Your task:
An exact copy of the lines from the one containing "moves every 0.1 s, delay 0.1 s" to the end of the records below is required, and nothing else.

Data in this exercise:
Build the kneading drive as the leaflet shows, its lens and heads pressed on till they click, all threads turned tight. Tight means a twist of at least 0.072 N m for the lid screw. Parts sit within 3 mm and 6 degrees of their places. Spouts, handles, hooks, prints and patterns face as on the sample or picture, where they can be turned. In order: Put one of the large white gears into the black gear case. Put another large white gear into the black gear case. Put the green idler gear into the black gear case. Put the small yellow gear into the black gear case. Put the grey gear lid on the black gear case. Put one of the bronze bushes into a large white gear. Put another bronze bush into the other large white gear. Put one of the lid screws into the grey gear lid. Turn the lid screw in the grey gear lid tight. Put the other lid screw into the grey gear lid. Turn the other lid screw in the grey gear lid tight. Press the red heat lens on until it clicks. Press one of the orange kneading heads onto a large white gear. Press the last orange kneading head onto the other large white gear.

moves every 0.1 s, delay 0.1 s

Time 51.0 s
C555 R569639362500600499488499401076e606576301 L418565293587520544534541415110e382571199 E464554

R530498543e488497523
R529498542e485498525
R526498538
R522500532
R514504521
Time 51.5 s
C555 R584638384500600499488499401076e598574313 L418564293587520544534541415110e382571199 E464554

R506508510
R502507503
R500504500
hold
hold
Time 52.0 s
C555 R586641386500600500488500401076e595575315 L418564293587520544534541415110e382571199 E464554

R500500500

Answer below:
moves every 0.1 s, delay 0.1 s

Time 51.0 s
C555 R569639362500600499488499401076e606576301 L418565293587520544534541415110e382571199 E464554

R530498543e488497523
R529498542e485498525
R526498538
R522500532
R514504521
Time 51.5 s
C555 R584638384500600499488499401076e598574313 L418564293587520544534541415110e382571199 E464554

R506508510
R502507503
R500504500
hold
hold
Time 52.0 s
C555 R586641386500600500488500401076e595575315 L418564293587520544534541415110e382571199 E464554

R500500500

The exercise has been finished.